The team took a pre-sale approach to fund initial development under what resembles a start-up model, with a small cohort of investors providing seed funding to facilitate the creation of the Beam codebase. These early investors will be rewarded directly from mining rewards, as the protocol includes a mechanism by which a proportion of the block reward is allocated to a Treasury and formal Beam foundation for the first five years. The treasury’s funds are then allocated to the development team, advisors, foundation and pre-launch investors respectively, and this funding mechanism has seemingly allowed the project to develop at an impressive pace, particularly in comparison to Grin, which has been in development since 2016.

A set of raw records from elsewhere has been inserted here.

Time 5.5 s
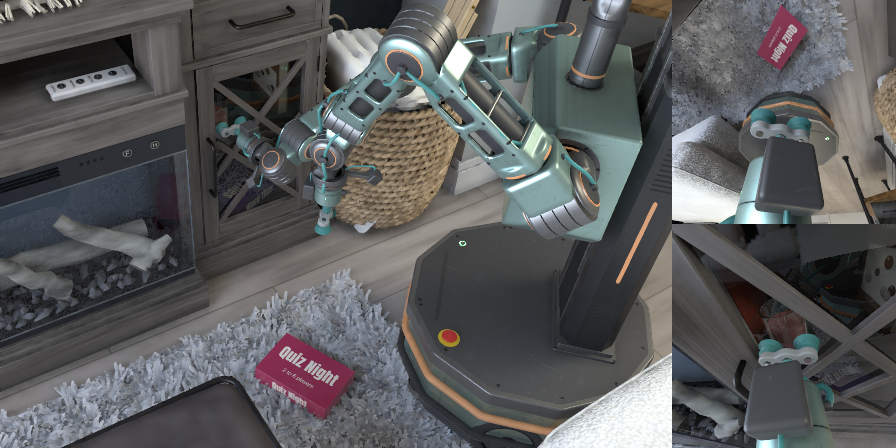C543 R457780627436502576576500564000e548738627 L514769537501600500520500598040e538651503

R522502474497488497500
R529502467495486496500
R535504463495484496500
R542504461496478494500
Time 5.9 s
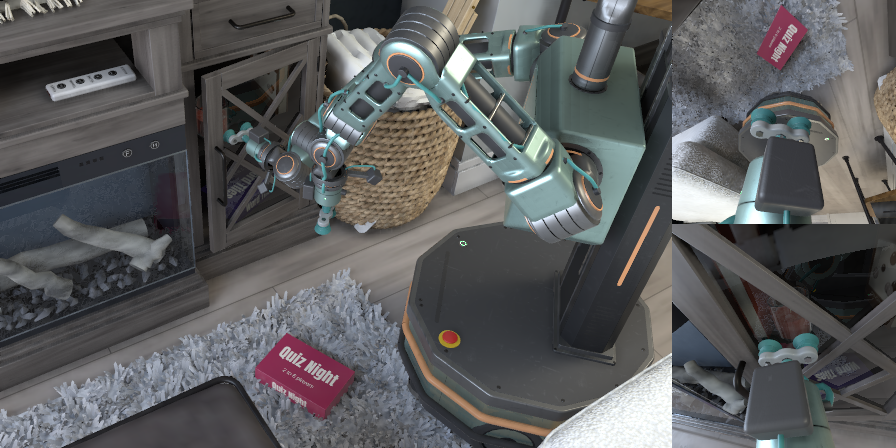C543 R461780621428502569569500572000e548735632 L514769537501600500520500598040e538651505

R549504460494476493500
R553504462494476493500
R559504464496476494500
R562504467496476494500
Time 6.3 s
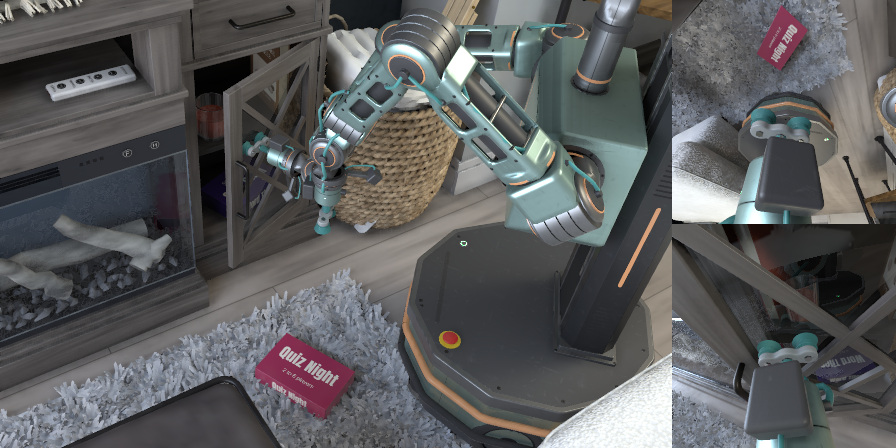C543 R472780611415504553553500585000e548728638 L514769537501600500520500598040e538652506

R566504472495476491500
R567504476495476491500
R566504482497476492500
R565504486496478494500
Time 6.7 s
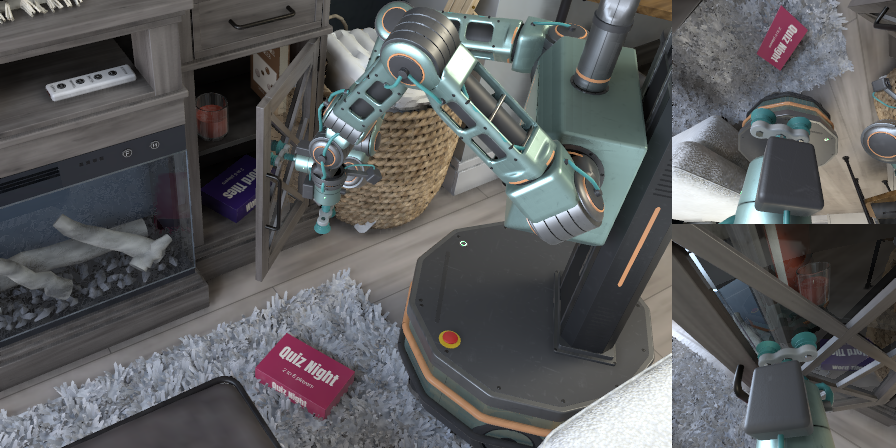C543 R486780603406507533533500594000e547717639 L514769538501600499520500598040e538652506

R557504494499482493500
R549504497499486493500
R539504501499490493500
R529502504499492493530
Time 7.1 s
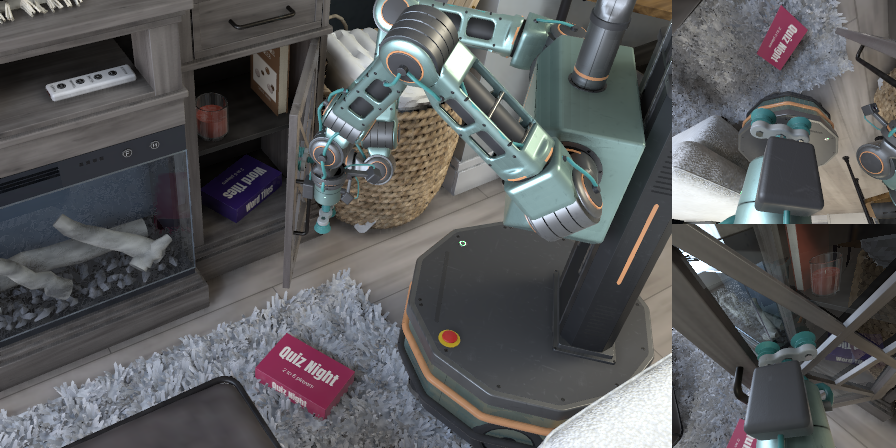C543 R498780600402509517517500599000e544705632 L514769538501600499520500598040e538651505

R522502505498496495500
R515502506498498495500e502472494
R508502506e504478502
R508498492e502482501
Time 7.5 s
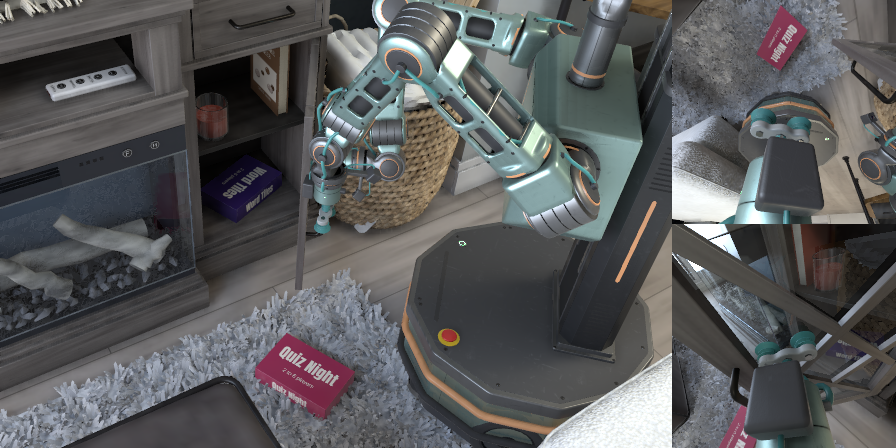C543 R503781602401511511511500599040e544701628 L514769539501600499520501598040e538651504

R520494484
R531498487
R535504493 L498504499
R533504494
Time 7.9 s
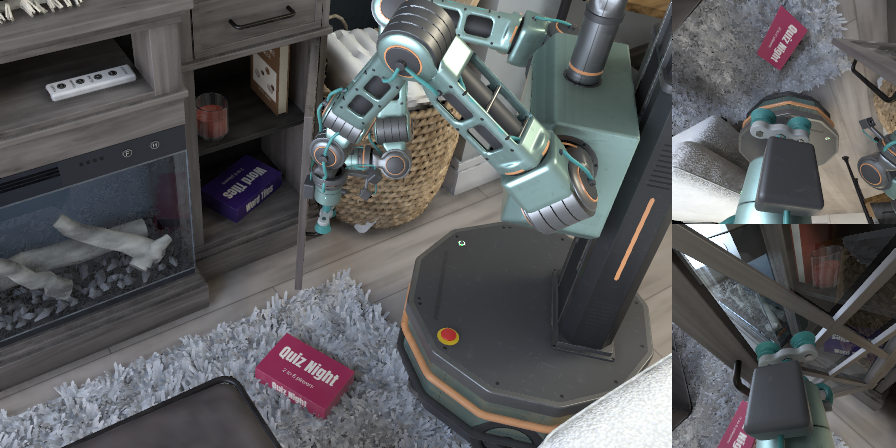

The Beam treasury is awarded 20 of the 100 beams per each block mined for the first year post-launch, dropping to 10 for years two through five. The total supply of Beam is capped at 262.8m, which would be reached by year 133. In a quest to maintain ASIC resistance in the near-term, Beam has opted to plan for two hard-forks to adjust the Equihash mining algorithm used at both 6 and 12 months after launch. This is designed to ensure that GPUs are adequate to mine the chain in its early stages before ASICs can be developed which would make the GPUs unsuitable.
Releasing a cryptocurrency based on a complex novel architecture into the real world is a uniquely challenging endeavor and the Beam team have diligently resolved a couple of minor issues since the launch, including the propagation of an invalid block which temporarily brought the chain to a halt until a fix was implemented. In the continuing post-launch development, Beam intends to make it easier for users to provide optional transparency, such that transaction information can be validated for business and compliance purposes. This will likely be of interest to the more corporate participants in the cryptocurrency ecosystem, to whom optional reporting capabilities in a privacy focussed project could be a necessity.
MimbleWimble is arguably one of the most exciting and innovative approaches to constructing a cryptocurrency protocol that has been used since Bitcoin, and perhaps Monero or Ethereum. This has likely contributed to the impressive level of community interest that has been generated by both projects implementing the protocol. The choices made by the teams behind each project look set to make their growth an interesting experiment in the trade-offs between different governance models utilised in bootstrapping a new cryptocurrency protocol, and the competing projects will be fascinating to observe over the coming months and years. Despite launching in direct competition, there doesn’t appear to be any negativity between the opposing teams and they appear to be broadly supportive of one another, with participants primarily excited to finally have implementations of MimbleWimble out in the wild.